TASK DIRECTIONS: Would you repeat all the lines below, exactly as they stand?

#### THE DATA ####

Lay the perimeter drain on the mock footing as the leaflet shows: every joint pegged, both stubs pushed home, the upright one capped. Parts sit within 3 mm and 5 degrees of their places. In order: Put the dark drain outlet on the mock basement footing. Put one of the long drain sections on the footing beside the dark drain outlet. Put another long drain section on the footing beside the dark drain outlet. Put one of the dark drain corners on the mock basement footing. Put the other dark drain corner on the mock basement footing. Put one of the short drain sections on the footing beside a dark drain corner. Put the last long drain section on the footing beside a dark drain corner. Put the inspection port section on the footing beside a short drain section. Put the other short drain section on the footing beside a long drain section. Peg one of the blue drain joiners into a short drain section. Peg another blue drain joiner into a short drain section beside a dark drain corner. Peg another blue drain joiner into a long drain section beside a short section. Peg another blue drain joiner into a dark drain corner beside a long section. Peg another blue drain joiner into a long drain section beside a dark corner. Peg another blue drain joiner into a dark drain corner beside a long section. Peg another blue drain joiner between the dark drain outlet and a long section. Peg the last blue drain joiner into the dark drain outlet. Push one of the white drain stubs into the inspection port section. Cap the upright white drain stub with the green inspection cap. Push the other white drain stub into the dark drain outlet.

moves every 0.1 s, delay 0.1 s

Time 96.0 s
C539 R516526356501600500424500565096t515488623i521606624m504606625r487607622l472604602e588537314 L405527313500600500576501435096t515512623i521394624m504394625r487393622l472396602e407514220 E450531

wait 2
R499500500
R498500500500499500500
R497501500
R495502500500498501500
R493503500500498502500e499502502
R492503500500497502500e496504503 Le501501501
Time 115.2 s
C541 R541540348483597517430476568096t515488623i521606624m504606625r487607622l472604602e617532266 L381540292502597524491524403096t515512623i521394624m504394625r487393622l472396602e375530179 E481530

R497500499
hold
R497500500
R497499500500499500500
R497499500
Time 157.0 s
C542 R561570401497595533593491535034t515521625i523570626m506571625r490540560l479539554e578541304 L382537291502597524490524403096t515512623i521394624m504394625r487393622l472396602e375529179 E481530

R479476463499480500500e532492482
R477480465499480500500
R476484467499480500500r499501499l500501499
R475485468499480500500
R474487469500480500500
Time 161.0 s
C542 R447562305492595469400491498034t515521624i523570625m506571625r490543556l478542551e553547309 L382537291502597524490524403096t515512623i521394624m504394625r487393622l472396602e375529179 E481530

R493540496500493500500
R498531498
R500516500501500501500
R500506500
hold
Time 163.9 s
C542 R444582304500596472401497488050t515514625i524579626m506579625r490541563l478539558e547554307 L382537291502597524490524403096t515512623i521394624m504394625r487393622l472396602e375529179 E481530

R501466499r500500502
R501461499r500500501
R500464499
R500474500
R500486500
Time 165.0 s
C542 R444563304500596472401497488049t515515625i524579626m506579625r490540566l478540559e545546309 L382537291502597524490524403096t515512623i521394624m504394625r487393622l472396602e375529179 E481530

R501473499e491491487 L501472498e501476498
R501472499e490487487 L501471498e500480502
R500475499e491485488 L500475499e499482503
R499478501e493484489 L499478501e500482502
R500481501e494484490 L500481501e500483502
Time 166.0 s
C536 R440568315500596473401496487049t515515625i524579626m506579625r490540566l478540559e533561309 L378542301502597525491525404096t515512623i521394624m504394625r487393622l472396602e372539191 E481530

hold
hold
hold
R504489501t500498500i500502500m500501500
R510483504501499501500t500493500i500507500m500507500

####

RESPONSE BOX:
Lay the perimeter drain on the mock footing as the leaflet shows: every joint pegged, both stubs pushed home, the upright one capped. Parts sit within 3 mm and 5 degrees of their places. In order: Put the dark drain outlet on the mock basement footing. Put one of the long drain sections on the footing beside the dark drain outlet. Put another long drain section on the footing beside the dark drain outlet. Put one of the dark drain corners on the mock basement footing. Put the other dark drain corner on the mock basement footing. Put one of the short drain sections on the footing beside a dark drain corner. Put the last long drain section on the footing beside a dark drain corner. Put the inspection port section on the footing beside a short drain section. Put the other short drain section on the footing beside a long drain section. Peg one of the blue drain joiners into a short drain section. Peg another blue drain joiner into a short drain section beside a dark drain corner. Peg another blue drain joiner into a long drain section beside a short section. Peg another blue drain joiner into a dark drain corner beside a long section. Peg another blue drain joiner into a long drain section beside a dark corner. Peg another blue drain joiner into a dark drain corner beside a long section. Peg another blue drain joiner between the dark drain outlet and a long section. Peg the last blue drain joiner into the dark drain outlet. Push one of the white drain stubs into the inspection port section. Cap the upright white drain stub with the green inspection cap. Push the other white drain stub into the dark drain outlet.

moves every 0.1 s, delay 0.1 s

Time 96.0 s
C539 R516526356501600500424500565096t515488623i521606624m504606625r487607622l472604602e588537314 L405527313500600500576501435096t515512623i521394624m504394625r487393622l472396602e407514220 E450531

wait 2
R499500500
R498500500500499500500
R497501500
R495502500500498501500
R493503500500498502500e499502502
R492503500500497502500e496504503 Le501501501
Time 115.2 s
C541 R541540348483597517430476568096t515488623i521606624m504606625r487607622l472604602e617532266 L381540292502597524491524403096t515512623i521394624m504394625r487393622l472396602e375530179 E481530

R497500499
hold
R497500500
R497499500500499500500
R497499500
Time 157.0 s
C542 R561570401497595533593491535034t515521625i523570626m506571625r490540560l479539554e578541304 L382537291502597524490524403096t515512623i521394624m504394625r487393622l472396602e375529179 E481530

R479476463499480500500e532492482
R477480465499480500500
R476484467499480500500r499501499l500501499
R475485468499480500500
R474487469500480500500
Time 161.0 s
C542 R447562305492595469400491498034t515521624i523570625m506571625r490543556l478542551e553547309 L382537291502597524490524403096t515512623i521394624m504394625r487393622l472396602e375529179 E481530

R493540496500493500500
R498531498
R500516500501500501500
R500506500
hold
Time 163.9 s
C542 R444582304500596472401497488050t515514625i524579626m506579625r490541563l478539558e547554307 L382537291502597524490524403096t515512623i521394624m504394625r487393622l472396602e375529179 E481530

R501466499r500500502
R501461499r500500501
R500464499
R500474500
R500486500
Time 165.0 s
C542 R444563304500596472401497488049t515515625i524579626m506579625r490540566l478540559e545546309 L382537291502597524490524403096t515512623i521394624m504394625r487393622l472396602e375529179 E481530

R501473499e491491487 L501472498e501476498
R501472499e490487487 L501471498e500480502
R500475499e491485488 L500475499e499482503
R499478501e493484489 L499478501e500482502
R500481501e494484490 L500481501e500483502
Time 166.0 s
C536 R440568315500596473401496487049t515515625i524579626m506579625r490540566l478540559e533561309 L378542301502597525491525404096t515512623i521394624m504394625r487393622l472396602e372539191 E481530

hold
hold
hold
R504489501t500498500i500502500m500501500
R510483504501499501500t500493500i500507500m500507500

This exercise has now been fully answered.